Minutes Content for Tue, Jan 29, 2019
Chairperson Wagle opened the hearing on SB 22. Adam Siebers provided an overview of the bill.
Eric Stafford, Kansas Chamber of Commerce, testified in support of the bill. Passage of the federal Tax Cuts and Jobs Act (TCJA) will result in a tax increase on individuals and corporations in Kansas unless the State takes action. The timing for passing this bill is important due to filing deadlines. Mr. Stafford included a proposed amendment in his testimony. (Attachment 1)
Scott Roberti, Ernst and Young, spoke as a proponent of the bill and provided a brief overview of the Ernst and Young presentation. (Attachment 2)
Brian Liesmann, Ernst and Young, provided an overview of the Kansas tax structure as it is today including tax base construction, taxation of corporate dividend income and apportionment methods.

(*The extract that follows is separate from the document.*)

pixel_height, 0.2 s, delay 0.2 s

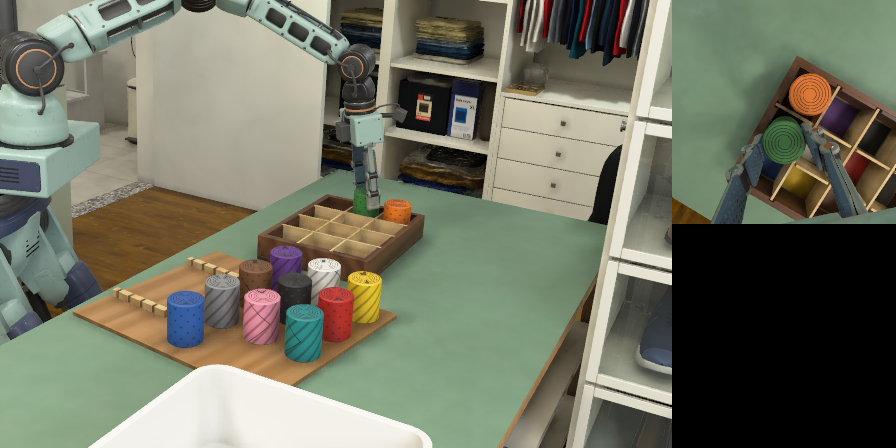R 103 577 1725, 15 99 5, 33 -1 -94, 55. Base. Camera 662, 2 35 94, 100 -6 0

Mr. Liesmann responded to questions from Committee members.
Scott Roberti continued with a discussion of the key TCJA provisions for multinational corporations. Congress determined that lowering the corporate rate and moving to a territorial system would generate economic growth, which is hindered by the current noncompetitive tax code. The TCJA was designed to favor U.S. employment and investment, however states are not permitted to favor domestic commerce over foreign commerce. Their analysis indicated that if states do nothing companies would, on average, see a 12 percent tax increase. Some states have decoupled and others have reduced rates in response to the TCJA. Mr. Roberti responded to questions from Committee members.
Chairperson Wagle continued the hearing on SB 22.
Chairperson Wagle adjourned the meeting 10:26 am. The next meeting will be January 30, 2019.